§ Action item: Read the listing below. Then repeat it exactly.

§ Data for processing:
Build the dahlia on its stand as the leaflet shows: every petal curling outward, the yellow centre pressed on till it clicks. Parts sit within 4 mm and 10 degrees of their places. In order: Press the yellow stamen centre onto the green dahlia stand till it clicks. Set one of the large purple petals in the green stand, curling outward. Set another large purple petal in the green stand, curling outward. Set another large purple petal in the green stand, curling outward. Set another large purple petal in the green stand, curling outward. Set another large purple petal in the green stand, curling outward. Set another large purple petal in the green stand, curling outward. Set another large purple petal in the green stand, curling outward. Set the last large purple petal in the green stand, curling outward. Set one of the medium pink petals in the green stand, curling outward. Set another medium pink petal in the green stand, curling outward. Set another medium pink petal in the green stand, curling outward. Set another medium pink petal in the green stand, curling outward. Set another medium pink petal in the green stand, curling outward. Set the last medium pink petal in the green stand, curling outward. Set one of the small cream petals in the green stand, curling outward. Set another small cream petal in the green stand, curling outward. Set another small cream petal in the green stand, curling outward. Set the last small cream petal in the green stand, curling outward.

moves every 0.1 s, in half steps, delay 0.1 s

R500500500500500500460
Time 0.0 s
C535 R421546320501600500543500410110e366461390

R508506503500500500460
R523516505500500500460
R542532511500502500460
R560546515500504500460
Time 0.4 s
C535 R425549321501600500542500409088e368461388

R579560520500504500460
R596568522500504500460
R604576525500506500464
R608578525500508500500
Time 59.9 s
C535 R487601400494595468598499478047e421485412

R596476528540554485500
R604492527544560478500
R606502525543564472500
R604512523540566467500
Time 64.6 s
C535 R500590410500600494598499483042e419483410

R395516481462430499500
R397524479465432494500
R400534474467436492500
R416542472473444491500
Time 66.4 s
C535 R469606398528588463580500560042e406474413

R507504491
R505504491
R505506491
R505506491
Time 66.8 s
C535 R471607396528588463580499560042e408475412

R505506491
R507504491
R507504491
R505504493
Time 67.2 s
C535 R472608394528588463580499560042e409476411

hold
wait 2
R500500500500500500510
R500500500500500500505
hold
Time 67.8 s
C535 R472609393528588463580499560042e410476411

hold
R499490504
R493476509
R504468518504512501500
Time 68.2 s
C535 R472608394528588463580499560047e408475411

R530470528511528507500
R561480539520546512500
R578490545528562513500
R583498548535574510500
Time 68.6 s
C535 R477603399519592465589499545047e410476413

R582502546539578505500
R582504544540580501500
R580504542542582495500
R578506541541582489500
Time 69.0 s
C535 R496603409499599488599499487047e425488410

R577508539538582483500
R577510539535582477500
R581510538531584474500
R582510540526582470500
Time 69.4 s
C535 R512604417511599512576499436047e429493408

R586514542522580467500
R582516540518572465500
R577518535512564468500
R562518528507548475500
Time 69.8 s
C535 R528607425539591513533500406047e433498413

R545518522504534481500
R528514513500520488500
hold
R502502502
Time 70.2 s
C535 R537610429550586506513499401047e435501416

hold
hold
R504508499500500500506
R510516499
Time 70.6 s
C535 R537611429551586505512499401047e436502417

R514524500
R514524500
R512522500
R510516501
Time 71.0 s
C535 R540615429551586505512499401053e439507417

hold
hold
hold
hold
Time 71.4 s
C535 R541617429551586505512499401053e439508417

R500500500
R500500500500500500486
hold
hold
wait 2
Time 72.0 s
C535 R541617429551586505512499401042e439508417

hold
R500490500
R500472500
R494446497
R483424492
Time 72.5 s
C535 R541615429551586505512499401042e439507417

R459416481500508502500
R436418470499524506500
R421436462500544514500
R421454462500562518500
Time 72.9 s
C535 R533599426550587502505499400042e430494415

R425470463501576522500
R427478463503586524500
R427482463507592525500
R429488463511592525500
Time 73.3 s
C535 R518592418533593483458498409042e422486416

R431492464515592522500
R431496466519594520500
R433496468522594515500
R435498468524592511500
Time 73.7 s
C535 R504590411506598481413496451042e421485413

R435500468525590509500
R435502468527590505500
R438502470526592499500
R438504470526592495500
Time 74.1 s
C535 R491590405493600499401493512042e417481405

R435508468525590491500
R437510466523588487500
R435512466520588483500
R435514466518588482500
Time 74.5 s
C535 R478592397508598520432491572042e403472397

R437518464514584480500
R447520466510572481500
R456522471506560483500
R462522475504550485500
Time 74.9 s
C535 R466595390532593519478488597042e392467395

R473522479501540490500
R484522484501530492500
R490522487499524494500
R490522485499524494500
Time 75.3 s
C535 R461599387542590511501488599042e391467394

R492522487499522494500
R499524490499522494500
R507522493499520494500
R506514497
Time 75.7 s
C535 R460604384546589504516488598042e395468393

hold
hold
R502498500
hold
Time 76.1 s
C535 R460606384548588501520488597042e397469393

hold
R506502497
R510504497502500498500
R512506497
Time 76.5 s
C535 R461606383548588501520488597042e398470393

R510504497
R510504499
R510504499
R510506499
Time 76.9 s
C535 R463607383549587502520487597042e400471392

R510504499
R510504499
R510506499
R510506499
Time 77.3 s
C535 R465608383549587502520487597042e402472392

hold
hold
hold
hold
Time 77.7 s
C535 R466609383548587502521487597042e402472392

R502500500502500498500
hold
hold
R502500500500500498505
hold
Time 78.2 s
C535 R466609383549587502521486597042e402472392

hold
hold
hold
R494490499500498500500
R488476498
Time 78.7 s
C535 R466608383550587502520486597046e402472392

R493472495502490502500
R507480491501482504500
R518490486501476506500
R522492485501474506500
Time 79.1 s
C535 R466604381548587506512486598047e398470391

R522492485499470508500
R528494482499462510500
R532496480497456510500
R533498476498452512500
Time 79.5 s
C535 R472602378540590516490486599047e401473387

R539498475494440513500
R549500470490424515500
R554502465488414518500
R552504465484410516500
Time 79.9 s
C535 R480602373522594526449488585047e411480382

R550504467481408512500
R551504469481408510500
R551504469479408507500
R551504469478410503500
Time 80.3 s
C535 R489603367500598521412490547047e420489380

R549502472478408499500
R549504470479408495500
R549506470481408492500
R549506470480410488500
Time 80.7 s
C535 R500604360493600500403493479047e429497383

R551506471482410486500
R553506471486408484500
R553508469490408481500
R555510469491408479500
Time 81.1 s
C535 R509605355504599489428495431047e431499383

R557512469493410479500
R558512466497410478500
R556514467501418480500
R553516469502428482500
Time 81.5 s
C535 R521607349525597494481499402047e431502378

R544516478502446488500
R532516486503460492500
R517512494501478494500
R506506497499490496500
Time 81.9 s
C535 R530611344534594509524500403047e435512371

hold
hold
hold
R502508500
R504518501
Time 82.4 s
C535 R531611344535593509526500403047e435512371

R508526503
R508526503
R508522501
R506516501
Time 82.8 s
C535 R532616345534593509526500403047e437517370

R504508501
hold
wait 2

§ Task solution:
Build the dahlia on its stand as the leaflet shows: every petal curling outward, the yellow centre pressed on till it clicks. Parts sit within 4 mm and 10 degrees of their places. In order: Press the yellow stamen centre onto the green dahlia stand till it clicks. Set one of the large purple petals in the green stand, curling outward. Set another large purple petal in the green stand, curling outward. Set another large purple petal in the green stand, curling outward. Set another large purple petal in the green stand, curling outward. Set another large purple petal in the green stand, curling outward. Set another large purple petal in the green stand, curling outward. Set another large purple petal in the green stand, curling outward. Set the last large purple petal in the green stand, curling outward. Set one of the medium pink petals in the green stand, curling outward. Set another medium pink petal in the green stand, curling outward. Set another medium pink petal in the green stand, curling outward. Set another medium pink petal in the green stand, curling outward. Set another medium pink petal in the green stand, curling outward. Set the last medium pink petal in the green stand, curling outward. Set one of the small cream petals in the green stand, curling outward. Set another small cream petal in the green stand, curling outward. Set another small cream petal in the green stand, curling outward. Set the last small cream petal in the green stand, curling outward.

moves every 0.1 s, in half steps, delay 0.1 s

R500500500500500500460
Time 0.0 s
C535 R421546320501600500543500410110e366461390

R508506503500500500460
R523516505500500500460
R542532511500502500460
R560546515500504500460
Time 0.4 s
C535 R425549321501600500542500409088e368461388

R579560520500504500460
R596568522500504500460
R604576525500506500464
R608578525500508500500
Time 59.9 s
C535 R487601400494595468598499478047e421485412

R596476528540554485500
R604492527544560478500
R606502525543564472500
R604512523540566467500
Time 64.6 s
C535 R500590410500600494598499483042e419483410

R395516481462430499500
R397524479465432494500
R400534474467436492500
R416542472473444491500
Time 66.4 s
C535 R469606398528588463580500560042e406474413

R507504491
R505504491
R505506491
R505506491
Time 66.8 s
C535 R471607396528588463580499560042e408475412

R505506491
R507504491
R507504491
R505504493
Time 67.2 s
C535 R472608394528588463580499560042e409476411

hold
wait 2
R500500500500500500510
R500500500500500500505
hold
Time 67.8 s
C535 R472609393528588463580499560042e410476411

hold
R499490504
R493476509
R504468518504512501500
Time 68.2 s
C535 R472608394528588463580499560047e408475411

R530470528511528507500
R561480539520546512500
R578490545528562513500
R583498548535574510500
Time 68.6 s
C535 R477603399519592465589499545047e410476413

R582502546539578505500
R582504544540580501500
R580504542542582495500
R578506541541582489500
Time 69.0 s
C535 R496603409499599488599499487047e425488410

R577508539538582483500
R577510539535582477500
R581510538531584474500
R582510540526582470500
Time 69.4 s
C535 R512604417511599512576499436047e429493408

R586514542522580467500
R582516540518572465500
R577518535512564468500
R562518528507548475500
Time 69.8 s
C535 R528607425539591513533500406047e433498413

R545518522504534481500
R528514513500520488500
hold
R502502502
Time 70.2 s
C535 R537610429550586506513499401047e435501416

hold
hold
R504508499500500500506
R510516499
Time 70.6 s
C535 R537611429551586505512499401047e436502417

R514524500
R514524500
R512522500
R510516501
Time 71.0 s
C535 R540615429551586505512499401053e439507417

hold
hold
hold
hold
Time 71.4 s
C535 R541617429551586505512499401053e439508417

R500500500
R500500500500500500486
hold
hold
wait 2
Time 72.0 s
C535 R541617429551586505512499401042e439508417

hold
R500490500
R500472500
R494446497
R483424492
Time 72.5 s
C535 R541615429551586505512499401042e439507417

R459416481500508502500
R436418470499524506500
R421436462500544514500
R421454462500562518500
Time 72.9 s
C535 R533599426550587502505499400042e430494415

R425470463501576522500
R427478463503586524500
R427482463507592525500
R429488463511592525500
Time 73.3 s
C535 R518592418533593483458498409042e422486416

R431492464515592522500
R431496466519594520500
R433496468522594515500
R435498468524592511500
Time 73.7 s
C535 R504590411506598481413496451042e421485413

R435500468525590509500
R435502468527590505500
R438502470526592499500
R438504470526592495500
Time 74.1 s
C535 R491590405493600499401493512042e417481405

R435508468525590491500
R437510466523588487500
R435512466520588483500
R435514466518588482500
Time 74.5 s
C535 R478592397508598520432491572042e403472397

R437518464514584480500
R447520466510572481500
R456522471506560483500
R462522475504550485500
Time 74.9 s
C535 R466595390532593519478488597042e392467395

R473522479501540490500
R484522484501530492500
R490522487499524494500
R490522485499524494500
Time 75.3 s
C535 R461599387542590511501488599042e391467394

R492522487499522494500
R499524490499522494500
R507522493499520494500
R506514497
Time 75.7 s
C535 R460604384546589504516488598042e395468393

hold
hold
R502498500
hold
Time 76.1 s
C535 R460606384548588501520488597042e397469393

hold
R506502497
R510504497502500498500
R512506497
Time 76.5 s
C535 R461606383548588501520488597042e398470393

R510504497
R510504499
R510504499
R510506499
Time 76.9 s
C535 R463607383549587502520487597042e400471392

R510504499
R510504499
R510506499
R510506499
Time 77.3 s
C535 R465608383549587502520487597042e402472392

hold
hold
hold
hold
Time 77.7 s
C535 R466609383548587502521487597042e402472392

R502500500502500498500
hold
hold
R502500500500500498505
hold
Time 78.2 s
C535 R466609383549587502521486597042e402472392

hold
hold
hold
R494490499500498500500
R488476498
Time 78.7 s
C535 R466608383550587502520486597046e402472392

R493472495502490502500
R507480491501482504500
R518490486501476506500
R522492485501474506500
Time 79.1 s
C535 R466604381548587506512486598047e398470391

R522492485499470508500
R528494482499462510500
R532496480497456510500
R533498476498452512500
Time 79.5 s
C535 R472602378540590516490486599047e401473387

R539498475494440513500
R549500470490424515500
R554502465488414518500
R552504465484410516500
Time 79.9 s
C535 R480602373522594526449488585047e411480382

R550504467481408512500
R551504469481408510500
R551504469479408507500
R551504469478410503500
Time 80.3 s
C535 R489603367500598521412490547047e420489380

R549502472478408499500
R549504470479408495500
R549506470481408492500
R549506470480410488500
Time 80.7 s
C535 R500604360493600500403493479047e429497383

R551506471482410486500
R553506471486408484500
R553508469490408481500
R555510469491408479500
Time 81.1 s
C535 R509605355504599489428495431047e431499383

R557512469493410479500
R558512466497410478500
R556514467501418480500
R553516469502428482500
Time 81.5 s
C535 R521607349525597494481499402047e431502378

R544516478502446488500
R532516486503460492500
R517512494501478494500
R506506497499490496500
Time 81.9 s
C535 R530611344534594509524500403047e435512371

hold
hold
hold
R502508500
R504518501
Time 82.4 s
C535 R531611344535593509526500403047e435512371

R508526503
R508526503
R508522501
R506516501
Time 82.8 s
C535 R532616345534593509526500403047e437517370

R504508501
hold
wait 2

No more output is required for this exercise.